Un autre geste, vif, attira son regard. Il eut la bonne idée de plonger à terre alors qu'une balle se plantait dans le tronc, suivie d'une autre qui se planta dans son épaule, lui arrachant un nouveau cri de douleur. Depuis quand les créatures avaient des snipers ? Depuis quand ... Les deux bangs suivants n'eurent même pas un quart de secondes d'écart. Ce gars avait tiré avec moins d'un quart de secondes d'intervalles... C'était inhumain...

- Quel beau réflexe ! Le premier coups aurait dû te trancher la gorge... Mais on dirait qu'on va jouer... Alors jouons...


Jouer? Cet as du tir osait le flatter pour continuer à s'amuser? Parfois il se demandait ce qu'il avait fait dans ses vies antérieurs pour être ainsi maudit et toujours croiser la route de sadiques un peu dégénérés... Dans une violente poussée d'adrénaline qui lui fit oublier son taux d'alcoolémie et ses multiples douleur, il se leva aussi vite que ses membres gelés le lui permirent pour courir aussi vite que possible à travers la forêt qui lentement s'assombrissait...

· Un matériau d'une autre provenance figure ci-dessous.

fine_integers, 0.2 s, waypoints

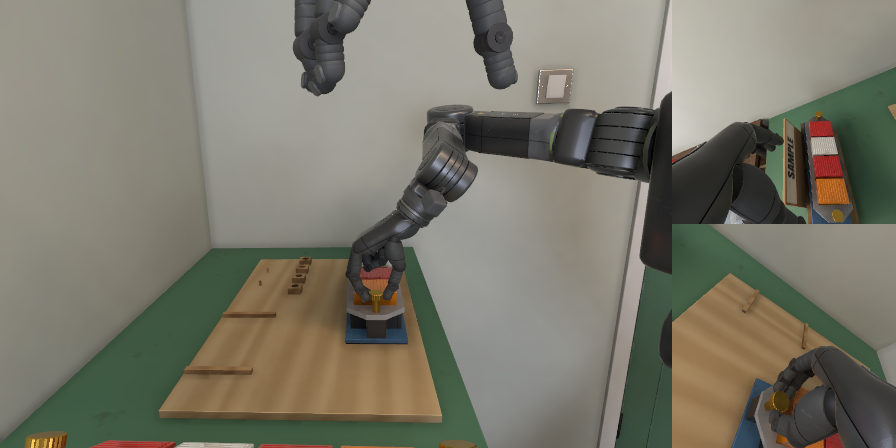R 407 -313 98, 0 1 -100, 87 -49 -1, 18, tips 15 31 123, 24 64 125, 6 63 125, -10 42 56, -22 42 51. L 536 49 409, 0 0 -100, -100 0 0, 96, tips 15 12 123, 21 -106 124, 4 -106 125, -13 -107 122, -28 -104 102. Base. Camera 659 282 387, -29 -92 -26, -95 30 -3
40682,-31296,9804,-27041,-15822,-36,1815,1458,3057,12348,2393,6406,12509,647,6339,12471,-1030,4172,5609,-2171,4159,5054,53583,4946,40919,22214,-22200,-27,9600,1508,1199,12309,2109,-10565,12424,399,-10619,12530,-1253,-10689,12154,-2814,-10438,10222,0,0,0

 Désarmé et blessé, il n'était pas certain de pouvoir s'en sortir alors qu'autour de lui les troncs subissaient les impacts que lui évitait.  Il se demandait s'il allait pouvoir en réchapper... Il s'en voulait d'avoir surestimé sa tolérance à l'alcool. Il s'en voulait d'avoir perdu son arme... Il s'en voulait, tout simplement alors que le seul bruit qu'il percevait était sa respiration saccadée et ses pas précipités sur les feuilles mortes et branchages. Il se trouvait ridicule de fuir... Il avait pris la peine d'apprendre à se défendre pour finalement fuir... C'était son instinct qui lui hurlait de fuir alors que son orgueil s'indignait face à cette cavale et le sommait de faire face aux aléas de cette vie qui était sienne à présent... Orgueil ou inconscience, le résultat de ce second choix semblait peu glorieux : une balle entre les deux yeux ou une mort lente et douloureuse pour torturer Eago ou encore une vente aux enchères... Il avait lu bien des horreurs sur le marché noir du Monde des Créatures... Trop d'horreurs pour répondre à l'appel indigné de son orgueil... Ou inconscience stimulée par la kasteel rouge... 

- Vas-y te défendre à mains nues contre un truc armé aussi, grommela-t-il dans sa course, sourcils froncés, tentant de ne pas céder à la panique qui menaçait de le prendre à tout instant car il ne sentait plus son bras droit, celui qui avait une épaule trouée par une balle... Il trébucha dans un juron étouffé, finissant en roulades sur le sol froid et dur, se sentant être emporté par la soudaine dénivellation du terrain. Il heurta de nombreux troncs dans sa dégringolade, traversant quelques buissons, avant de finir sa chute la tête contre un rocher, lui volant ses derniers efforts de conscience. Il n'entendit même pas le hurlement bestial qui fut repris en écho par de nombreux autres alors qu'une silhouette velue, armée d'un McMillan, se penchait sur sa forme inerte. Dans un reniflement méprisant, elle le souleva par le bras gauche pour le traîner à sa suite à travers la forêt plongée dans l'obscure présence de la nuit d'hiver. Sur le blanc manteau hivernal qui s'était posé sur la forêt, un tracé vermeil, vif et provocateur, blasphématoire et immanquable, se détachait... La forêt empestait de l'odeur du sang du calice blessé.